En tant qu’hommes et femmes d’Église attelés à une tâche commune en territoire mapuche, nous voulons exprimer notre point de vue devant une nouvelle escalade de violences dans la région. Notre foi en Jésus libérateur et en un Royaume de justice et de paix nous conduit à prendre la parole.
1. Pression croissante
Nous nous sentons profondément affectés par ce qui nous apparaît comme une pression croissante s’exerçant sur le territoire mapuche et qui conduit à la violence, à un manque de communication, à la méfiance et à des positions simplificatrices. En de nombreux endroits où nous prodiguons nos services, nous constatons que cette pression provient d’un mode de vie centré sur la consommation et se traduisant par l’accaparement des terres et l’exploitation minière. Nous voyons cela dans les conflits territoriaux actuels à propos de l’eau (centrales hydro-électriques), de la terre (exploitations forestières), de la mer (pêche industrielle) et, de façon plus grave encore, à propos des décharges et des lignes électriques. Les zones actuelles de conflits sont toutes concernées par des activités industrielles correspondant à ce mode d’intervention qui menace la vie des communautés mapuches.
2. Actes de violence
Tous les actes de violence générés par cette pression sur les terres ancestrales des Mapuches nous font mal et nous les refusons : militarisation du territoire, poursuites politico-judiciaires d’un grand nombre d’hommes et de femmes des communautés, incendies de maisons particulières, blessures de personnes lors d’« affrontements », troubles causés chez des enfants par ce climat conflictuel, intimidations et menaces, ainsi que les récents incendies d’églises chrétiennes ; tout cela ne fait que contribuer à accroître la radicalisation de la population et la tension dans les relations. Ce genre de choses ne peut que renforcer la méfiance entre partenaires au sein de la vie locale et régionale ; et personne n’en sort gagnant.
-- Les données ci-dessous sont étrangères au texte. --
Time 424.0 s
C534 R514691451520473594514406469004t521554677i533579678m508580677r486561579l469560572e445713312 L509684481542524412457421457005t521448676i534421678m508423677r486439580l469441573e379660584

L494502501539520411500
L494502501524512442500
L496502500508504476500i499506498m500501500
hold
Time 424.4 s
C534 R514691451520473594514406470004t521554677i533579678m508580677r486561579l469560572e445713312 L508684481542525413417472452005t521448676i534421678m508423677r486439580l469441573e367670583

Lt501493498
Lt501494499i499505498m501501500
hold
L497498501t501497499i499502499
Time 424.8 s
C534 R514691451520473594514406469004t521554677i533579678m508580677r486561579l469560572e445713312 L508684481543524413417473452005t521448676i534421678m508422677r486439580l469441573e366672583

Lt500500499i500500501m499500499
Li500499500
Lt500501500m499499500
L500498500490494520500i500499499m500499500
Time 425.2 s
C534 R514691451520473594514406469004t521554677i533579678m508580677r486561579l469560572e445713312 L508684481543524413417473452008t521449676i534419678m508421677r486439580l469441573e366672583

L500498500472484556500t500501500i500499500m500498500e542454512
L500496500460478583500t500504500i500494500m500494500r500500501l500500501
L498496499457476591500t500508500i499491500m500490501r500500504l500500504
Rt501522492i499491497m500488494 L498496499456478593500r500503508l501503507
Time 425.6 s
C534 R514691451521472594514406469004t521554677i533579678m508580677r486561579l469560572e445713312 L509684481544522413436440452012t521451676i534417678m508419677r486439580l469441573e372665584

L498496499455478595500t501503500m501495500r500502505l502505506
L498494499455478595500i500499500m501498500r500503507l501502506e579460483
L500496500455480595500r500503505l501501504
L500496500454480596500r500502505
3. La communication en danger
Cette profonde rupture dans la vie communautaire nous fait mal. La société locale et nationale est chaque fois plus touchée. Le gouvernement et les communautés se regardent chaque fois davantage comme des adversaires. Déjà déficiente, la communication s’affaiblit peu à peu et pourrait s’interrompre. Cette défiance s’est parfois installée aussi entre personnes, entre groupes, voire entre communautés. De l’avis de beaucoup, semble-t-il, la solution serait que chacun impose à tout prix ses intérêts particuliers, excluant l’autre qui est différent, écartant la construction d’une société plurielle où la vie soit possible.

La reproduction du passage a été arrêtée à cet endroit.